3. The method of claim 1 or 2 wherein the solid tumor type cancer is non-small cell lung cancer.

4. The method of claim 2 wherein administration of a daily therapeutic amount of genistein comprises administration of at least 1 gram per day of genistein.

5. The method of claim 1 wherein the genisitein is administered in daily dosages of at least 1.2 grams.

6. The method of claim 2 wherein administration of a daily therapeutic amount of genistein comprises administration of at least 1.5 grams per day of genistein.
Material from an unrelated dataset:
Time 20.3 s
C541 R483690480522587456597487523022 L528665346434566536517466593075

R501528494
7. The method of claim 1 or 2 wherein the administration period commences at least two weeks prior to commencement of radiation therapy.
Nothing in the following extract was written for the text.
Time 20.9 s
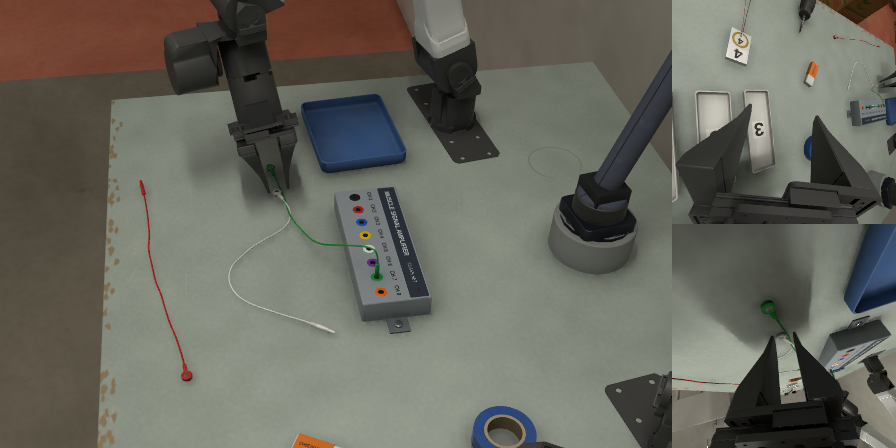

8. The method of claim 1 or 2 wherein the administration period commences at least four weeks prior to commencement of radiation therapy.

9. The method of claim 2 wherein a daily maintenance amount of less than 60% the daily standard therapeutic amount is administered during a maintenance period after completion of the administration period.

10. The method of claim 9 wherein the maintenance period is at least one month.

11. The method of claim 9 wherein the maintenance period is at least three months.

12. The method of claim 2 wherein a maintenance amount of between 60% and 100% of the daily standard therapeutic amount is administered during a maintenance period after completion of the administration period, with the maintenance amount administered at a frequency that is one-half or less of the frequency at which the standard daily therapeutic amount was administered.

13. The method of claim 2 wherein a maintenance amount of between 60% and 100% of the daily standard therapeutic amount is administered during a maintenance period after completion of the administration period, with the maintenance amount administered at a frequency that is one-quarter or less of the frequency at which the standard daily therapeutic amount was administered.

14. The method of claim 12 or 13 wherein the maintenance period is at least one month.

15. The method of claim 12 or 13 wherein the maintenance period is at least six months.

16. The method of claim 1 or 2 wherein the genistein is administered in the form of a nanosuspension.

17. The method of claim 1 or 2 wherein administration is effected orally.